Computed tomography screening for lung cancer: Applicability of an international Protocol in a single-Institution environment

Dorith Shaham*, Raphael Breuer, Laurian Copel, Ronit Agid, Arnon Makori, David Kisselgoff, Orly Goitein, Uzi Izhar, Neville Berkman, Norman Heching, Jacob Sosna, Jacob Bar-Ziv, Eugene Libson

*Corresponding author for this work

Research output: Contribution to journalArticlepeer-review

24 Scopus citations

Abstract

Backgorund: The purpose of this study was to assess the applicability of an annual low-dose computed tomography (CT) screening program for lung cancer in a single institution in Israel, which has a relatively lower prevalence of lung cancer compared with other Western countries, and to examine stage distribution of detected lung cancers. Patients and methods: A cohort of 842 former and current smokers underwent baseline low-dose CT screening and a total of 942 annual repeat screenings over a period of 68 months.

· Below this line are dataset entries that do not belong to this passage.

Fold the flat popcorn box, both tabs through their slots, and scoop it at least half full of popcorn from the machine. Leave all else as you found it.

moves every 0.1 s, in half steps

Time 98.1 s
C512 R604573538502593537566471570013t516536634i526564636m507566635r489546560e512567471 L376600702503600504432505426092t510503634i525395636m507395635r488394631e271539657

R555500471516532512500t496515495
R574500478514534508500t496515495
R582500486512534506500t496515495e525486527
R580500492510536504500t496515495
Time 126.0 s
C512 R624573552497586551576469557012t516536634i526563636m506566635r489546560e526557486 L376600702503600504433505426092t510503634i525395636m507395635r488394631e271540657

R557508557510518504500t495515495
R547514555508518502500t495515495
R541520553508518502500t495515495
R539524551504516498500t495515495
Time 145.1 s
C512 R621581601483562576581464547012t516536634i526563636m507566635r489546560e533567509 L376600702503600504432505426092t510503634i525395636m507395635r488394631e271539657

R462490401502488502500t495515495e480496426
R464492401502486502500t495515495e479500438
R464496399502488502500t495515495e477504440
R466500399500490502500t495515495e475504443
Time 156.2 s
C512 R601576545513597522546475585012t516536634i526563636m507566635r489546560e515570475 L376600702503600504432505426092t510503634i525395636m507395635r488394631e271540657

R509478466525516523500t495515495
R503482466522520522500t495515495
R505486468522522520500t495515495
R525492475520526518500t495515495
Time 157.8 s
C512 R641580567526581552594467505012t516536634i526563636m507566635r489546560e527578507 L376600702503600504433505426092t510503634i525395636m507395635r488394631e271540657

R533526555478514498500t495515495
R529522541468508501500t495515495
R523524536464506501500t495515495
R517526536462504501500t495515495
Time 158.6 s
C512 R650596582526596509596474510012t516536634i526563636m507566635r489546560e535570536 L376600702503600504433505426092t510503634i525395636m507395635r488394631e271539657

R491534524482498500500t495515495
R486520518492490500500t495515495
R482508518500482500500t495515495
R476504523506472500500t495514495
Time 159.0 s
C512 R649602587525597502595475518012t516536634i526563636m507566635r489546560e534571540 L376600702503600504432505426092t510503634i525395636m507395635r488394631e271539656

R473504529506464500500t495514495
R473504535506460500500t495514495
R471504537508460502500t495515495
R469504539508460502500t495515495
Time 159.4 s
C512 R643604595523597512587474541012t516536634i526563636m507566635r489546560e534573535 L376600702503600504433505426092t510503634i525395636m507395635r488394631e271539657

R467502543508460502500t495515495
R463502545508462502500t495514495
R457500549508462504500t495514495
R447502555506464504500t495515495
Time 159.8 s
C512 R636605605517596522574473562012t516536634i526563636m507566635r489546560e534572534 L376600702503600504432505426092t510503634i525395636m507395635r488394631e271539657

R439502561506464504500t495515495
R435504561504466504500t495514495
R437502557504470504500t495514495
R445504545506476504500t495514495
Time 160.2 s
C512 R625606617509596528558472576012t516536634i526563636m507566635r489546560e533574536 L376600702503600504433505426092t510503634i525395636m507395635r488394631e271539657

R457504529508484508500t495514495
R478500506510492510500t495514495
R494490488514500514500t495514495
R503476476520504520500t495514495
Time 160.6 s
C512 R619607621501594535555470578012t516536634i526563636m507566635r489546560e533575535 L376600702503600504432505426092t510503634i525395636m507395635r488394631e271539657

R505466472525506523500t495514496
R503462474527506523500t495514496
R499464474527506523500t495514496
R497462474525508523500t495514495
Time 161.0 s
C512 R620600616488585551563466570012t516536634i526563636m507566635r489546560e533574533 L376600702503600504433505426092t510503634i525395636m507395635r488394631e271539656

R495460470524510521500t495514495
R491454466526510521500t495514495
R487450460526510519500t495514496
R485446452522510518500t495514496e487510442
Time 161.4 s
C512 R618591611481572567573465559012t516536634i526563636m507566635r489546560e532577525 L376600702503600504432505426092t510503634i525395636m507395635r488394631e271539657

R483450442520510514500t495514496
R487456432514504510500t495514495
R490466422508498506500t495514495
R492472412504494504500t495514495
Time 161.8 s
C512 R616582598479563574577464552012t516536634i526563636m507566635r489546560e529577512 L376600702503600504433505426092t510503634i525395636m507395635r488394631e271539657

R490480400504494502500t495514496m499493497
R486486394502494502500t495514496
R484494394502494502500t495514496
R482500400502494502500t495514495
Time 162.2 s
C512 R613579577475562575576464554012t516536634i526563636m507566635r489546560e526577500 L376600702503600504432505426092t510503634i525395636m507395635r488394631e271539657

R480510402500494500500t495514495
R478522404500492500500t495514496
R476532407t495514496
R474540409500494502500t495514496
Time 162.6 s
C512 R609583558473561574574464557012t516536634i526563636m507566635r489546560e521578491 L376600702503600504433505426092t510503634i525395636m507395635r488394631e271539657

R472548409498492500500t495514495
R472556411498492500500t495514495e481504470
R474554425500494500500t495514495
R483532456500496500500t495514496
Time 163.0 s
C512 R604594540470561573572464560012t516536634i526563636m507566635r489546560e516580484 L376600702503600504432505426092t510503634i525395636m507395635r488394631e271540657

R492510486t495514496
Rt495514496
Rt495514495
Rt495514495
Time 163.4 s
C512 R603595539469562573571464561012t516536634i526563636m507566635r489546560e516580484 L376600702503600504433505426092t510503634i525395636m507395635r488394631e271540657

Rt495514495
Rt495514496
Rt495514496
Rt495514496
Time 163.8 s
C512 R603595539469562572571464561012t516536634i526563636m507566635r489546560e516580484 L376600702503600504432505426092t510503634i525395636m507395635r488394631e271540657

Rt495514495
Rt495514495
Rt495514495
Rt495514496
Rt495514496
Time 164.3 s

The definition of positive results on baseline and repeat screening and their diagnostic workup were guided by the common International Early Lung Cancer Action Program protocol. Recommendations for biopsy of suspicious nodules were based on nodule size, nodule growth, nonresolution following antibiotic therapy, and positron emission tomography scan. Results: The test result was positive in 102 of the 842 baseline screenings (12%) and in 45 of the 942 annual repeat screenings (5%), and biopsy was recommended in 12 baseline and 2 annual screenings. Twelve of the 14 cancers diagnosed (86%) were stage I tumors. Conclusion: Our study indicates that the adoption of a common international protocol is feasible, even in a very different clinical setting, yielding a high proportion of early-stage lung cancers.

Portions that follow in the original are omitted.